Interesting! Forgot to add that I’ve had no issues accessing SMB shares hosted on my TrueNAS SCALE VM either, so it doesn’t seem to be universally affecting everyone…

madmatt · November 1, 2024, 9:57pm

I am encountering the same issue:

TrueNas Installed on a virtualized platform (Proxmox)
NFS shares serving multiple clients
- Network booting Raspebrry Pi4 (2x) with root fs on an NFS share
- Proxmox based VM running Docker with volumes hosted on NFS share

System works flawlessly and stable since original Truenas was Freenas, used to run the Docker VM on Bhive locally, then migrated everything to proxmox and Scale up to Cobia, exibiths the same issues (NFS timeouts on the clients, silent hang of the NFS services , no logging on Truenas) when moving to Dragonfish
I originally suspected a clash between Proxmox settings and Truenas VM settngs but reverting to Cobia returns the system to a stable condition

No logs on the TrueNas system when locks occur, nothing I could find in the new kernel used in dragonfish that could trigger such a behaviour and manifest itself only on the NFS side. Ping still works, no dropped packets, other services work as well, NFS mounted share ‘hang’ altogether for up to a couple minutes or exhibit poor perfromance in general that make the doecker services timeout/slow down so much that things start to break (OpenHab, Mosquitto,Unifi controller, Node-Red, Home automation custom containers, EmonCms, MariaDB) …
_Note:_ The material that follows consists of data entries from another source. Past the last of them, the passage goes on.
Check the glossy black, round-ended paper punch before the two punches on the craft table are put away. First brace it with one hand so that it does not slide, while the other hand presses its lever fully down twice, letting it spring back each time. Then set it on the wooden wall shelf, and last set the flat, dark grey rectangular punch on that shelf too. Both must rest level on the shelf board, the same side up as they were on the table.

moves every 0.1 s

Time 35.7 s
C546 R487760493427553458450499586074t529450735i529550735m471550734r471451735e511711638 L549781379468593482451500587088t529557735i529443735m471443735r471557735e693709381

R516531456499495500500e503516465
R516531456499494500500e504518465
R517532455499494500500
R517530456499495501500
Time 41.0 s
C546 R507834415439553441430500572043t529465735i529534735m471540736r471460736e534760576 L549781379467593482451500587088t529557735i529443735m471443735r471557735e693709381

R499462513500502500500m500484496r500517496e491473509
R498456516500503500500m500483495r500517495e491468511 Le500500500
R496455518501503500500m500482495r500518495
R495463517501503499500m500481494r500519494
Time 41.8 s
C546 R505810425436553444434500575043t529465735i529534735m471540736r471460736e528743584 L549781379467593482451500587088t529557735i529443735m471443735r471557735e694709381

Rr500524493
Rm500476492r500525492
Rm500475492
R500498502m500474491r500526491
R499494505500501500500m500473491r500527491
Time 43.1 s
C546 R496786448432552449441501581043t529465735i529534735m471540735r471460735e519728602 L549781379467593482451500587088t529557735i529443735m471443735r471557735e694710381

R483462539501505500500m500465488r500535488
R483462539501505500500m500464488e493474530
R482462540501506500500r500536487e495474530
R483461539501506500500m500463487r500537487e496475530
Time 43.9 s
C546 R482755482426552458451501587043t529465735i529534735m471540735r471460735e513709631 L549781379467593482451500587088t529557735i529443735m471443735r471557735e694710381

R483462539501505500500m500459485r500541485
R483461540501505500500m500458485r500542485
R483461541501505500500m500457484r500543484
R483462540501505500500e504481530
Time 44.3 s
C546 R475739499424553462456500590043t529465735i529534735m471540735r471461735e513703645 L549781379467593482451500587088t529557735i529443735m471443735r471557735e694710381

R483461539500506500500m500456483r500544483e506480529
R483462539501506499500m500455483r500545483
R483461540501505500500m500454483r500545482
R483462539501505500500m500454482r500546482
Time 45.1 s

I suspect something changed in latest kernels that surface this behaviour on the NFS service only, but have had no luck going through standard kernel bug reports

Stux · November 1, 2024, 10:12pm

The latest for me is that with Dragonfosh 24.04.2, and updating the Ubuntu 22.04 kernel to the latest, ~~and disabling fs leases~~, I am having no hangs (so far).

~~I’m not sure if the fs leases are required to be disabled.~~

EDIT: I did not have fs leases disabled, ergo, they are not required to be disabled.

I’m slowly working to prove things, but if something doesn’t happen you have to wait weeks to be sure it won’t

Stux · November 14, 2024, 1:30am

Closing the loop on this, 24.04.2 seems to have resolved the issue. I’ve experienced 25 days of continuous uptime without the issue occurring, and have now updated to 24.10.2.